FOR IMMEDIATE RELEASE
Washington D.C. 2015 — The Securities and Exchange Commission today charged BlackRock Advisors LLC with breaching its fiduciary duty by failing to disclose a conflict of interest created by the outside business activity of a top-performing portfolio manager.
BlackRock agreed to settle the charges and pay a $12 million penalty. The firm also must engage an independent compliance consultant to conduct an internal review.
According to the SEC’s order instituting a settled administrative proceeding, Daniel J. Rice III was managing energy-focused funds and separately managed accounts at BlackRock when he founded Rice Energy, a family-owned and operated oil-and-natural gas company. Rice was the general partner of Rice Energy and personally invested approximately $50 million in the company. Rice Energy later formed a joint venture with a publicly-traded coal company that eventually became the largest holding (almost 10 percent) in the $1.7 billion BlackRock Energy & Resources Portfolio, the largest Rice-managed fund. The SEC’s order finds that BlackRock knew and approved of Rice’s investment and involvement with Rice Energy as well as the joint venture, but failed to disclose this conflict of interest to either the boards of the BlackRock registered funds or its advisory clients.
“BlackRock violated its fiduciary obligation to eliminate the conflict of interest created by Rice’s outside business activity or otherwise disclose it to BlackRock’s fund boards and advisory clients,” said Andrew J. Ceresney, Director of the SEC’s Division of Enforcement. “By failing to make such a disclosure, BlackRock deprived its clients of their right to exercise their independent judgment to determine whether the conflict might impact portfolio management decisions.”

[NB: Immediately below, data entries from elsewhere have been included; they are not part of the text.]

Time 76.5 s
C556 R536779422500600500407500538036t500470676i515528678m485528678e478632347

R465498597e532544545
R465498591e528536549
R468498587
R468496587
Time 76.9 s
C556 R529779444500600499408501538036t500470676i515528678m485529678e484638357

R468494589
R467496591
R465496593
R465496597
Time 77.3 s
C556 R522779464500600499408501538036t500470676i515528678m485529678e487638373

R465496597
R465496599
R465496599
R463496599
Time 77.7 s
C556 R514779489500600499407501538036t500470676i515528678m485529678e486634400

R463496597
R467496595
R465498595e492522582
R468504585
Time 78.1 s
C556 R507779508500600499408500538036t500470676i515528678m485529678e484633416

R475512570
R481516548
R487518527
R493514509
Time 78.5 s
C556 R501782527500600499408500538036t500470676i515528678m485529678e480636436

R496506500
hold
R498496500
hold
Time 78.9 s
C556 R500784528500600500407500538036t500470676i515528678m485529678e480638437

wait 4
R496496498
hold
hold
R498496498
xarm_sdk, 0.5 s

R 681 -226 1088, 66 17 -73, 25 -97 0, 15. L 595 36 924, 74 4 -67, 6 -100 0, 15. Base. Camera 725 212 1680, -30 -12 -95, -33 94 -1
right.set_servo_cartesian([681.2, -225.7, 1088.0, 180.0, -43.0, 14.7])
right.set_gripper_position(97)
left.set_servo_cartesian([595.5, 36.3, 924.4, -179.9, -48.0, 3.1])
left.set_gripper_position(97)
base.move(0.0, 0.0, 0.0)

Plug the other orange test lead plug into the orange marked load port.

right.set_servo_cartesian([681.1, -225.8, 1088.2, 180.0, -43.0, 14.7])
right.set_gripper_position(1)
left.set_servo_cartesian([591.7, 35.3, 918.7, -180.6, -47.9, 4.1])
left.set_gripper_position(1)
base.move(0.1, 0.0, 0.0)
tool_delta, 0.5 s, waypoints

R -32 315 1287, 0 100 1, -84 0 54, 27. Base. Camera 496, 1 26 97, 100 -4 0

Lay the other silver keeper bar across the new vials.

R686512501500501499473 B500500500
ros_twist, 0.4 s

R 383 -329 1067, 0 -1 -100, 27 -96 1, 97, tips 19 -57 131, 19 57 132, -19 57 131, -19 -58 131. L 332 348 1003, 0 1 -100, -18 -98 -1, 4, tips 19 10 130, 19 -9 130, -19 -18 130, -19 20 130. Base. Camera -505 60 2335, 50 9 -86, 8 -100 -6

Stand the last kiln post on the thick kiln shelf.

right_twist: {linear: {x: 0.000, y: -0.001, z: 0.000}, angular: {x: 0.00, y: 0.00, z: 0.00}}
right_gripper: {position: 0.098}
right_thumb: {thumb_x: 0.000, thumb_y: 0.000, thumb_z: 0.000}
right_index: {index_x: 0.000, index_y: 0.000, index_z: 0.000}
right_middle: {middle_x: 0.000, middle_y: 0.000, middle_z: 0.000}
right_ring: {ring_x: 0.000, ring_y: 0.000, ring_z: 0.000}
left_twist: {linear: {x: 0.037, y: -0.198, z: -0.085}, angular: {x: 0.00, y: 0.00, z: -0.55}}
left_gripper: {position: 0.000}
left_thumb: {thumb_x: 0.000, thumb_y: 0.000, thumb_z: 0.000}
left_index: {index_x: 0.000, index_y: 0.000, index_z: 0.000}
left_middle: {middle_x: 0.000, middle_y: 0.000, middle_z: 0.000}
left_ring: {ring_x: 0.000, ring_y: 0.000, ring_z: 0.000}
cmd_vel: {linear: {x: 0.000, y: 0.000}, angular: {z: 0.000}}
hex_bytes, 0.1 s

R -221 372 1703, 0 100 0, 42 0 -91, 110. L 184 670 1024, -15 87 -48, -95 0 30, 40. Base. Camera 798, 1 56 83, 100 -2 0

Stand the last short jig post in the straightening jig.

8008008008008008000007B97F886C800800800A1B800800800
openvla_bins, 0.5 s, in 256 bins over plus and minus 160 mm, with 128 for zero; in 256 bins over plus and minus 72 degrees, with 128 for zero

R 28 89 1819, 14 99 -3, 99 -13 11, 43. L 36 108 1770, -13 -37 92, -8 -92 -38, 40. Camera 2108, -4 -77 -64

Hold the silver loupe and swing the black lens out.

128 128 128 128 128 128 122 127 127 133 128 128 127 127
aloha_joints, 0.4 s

The SEC’s order also finds that BlackRock and its then-chief compliance officer Bartholomew A. Battista caused the funds’ failure to report a “material compliance matter” – namely Rice’s violations of BlackRock’s private investment policy – to their boards of directors. BlackRock additionally failed to adopt and implement policies and procedures for outside activities of employees, and Battista caused this failure. Battista agreed to pay a $60,000 penalty to settle the charges against him.
“This is the first SEC case to charge violations of Rule 38a-1 for failing to report a material compliance matter such as violations of the adviser’s policies and procedures to a fund board,” said Julie M. Riewe, Co-Chief of the SEC Enforcement Division’s Asset Management Unit. “BlackRock and Battista caused the funds’ failure to report Rice’s violations of BlackRock’s private investment policy and denied the funds’ boards critical compliance information alerting them to Rice’s outside business interests.”
BlackRock agreed to be censured and consented to the entry of the SEC’s order finding that the firm willfully violated Sections 206(2) and 206(4) of the Investment Advisers Act of 1940 and Rule 206(4)-7. The order finds that the firm caused violations of Rule 38a-1 of the Investment Company Act of 1940. Battista also consented to the entry of the order finding that he caused violations of Section 206(4) of the Advisers Act, Rule 206(4)-7, and Rule 38a-1. BlackRock and Battista are required to cease and desist from committing or causing any further violations. BlackRock and Battista neither admitted nor denied the findings.
The SEC’s investigation was conducted by Janene M. Smith, David A. Becker, and Brian E. Fitzpatrick and supervised by Jeffrey B. Finnell of the SEC Enforcement Division’s Asset Management Unit.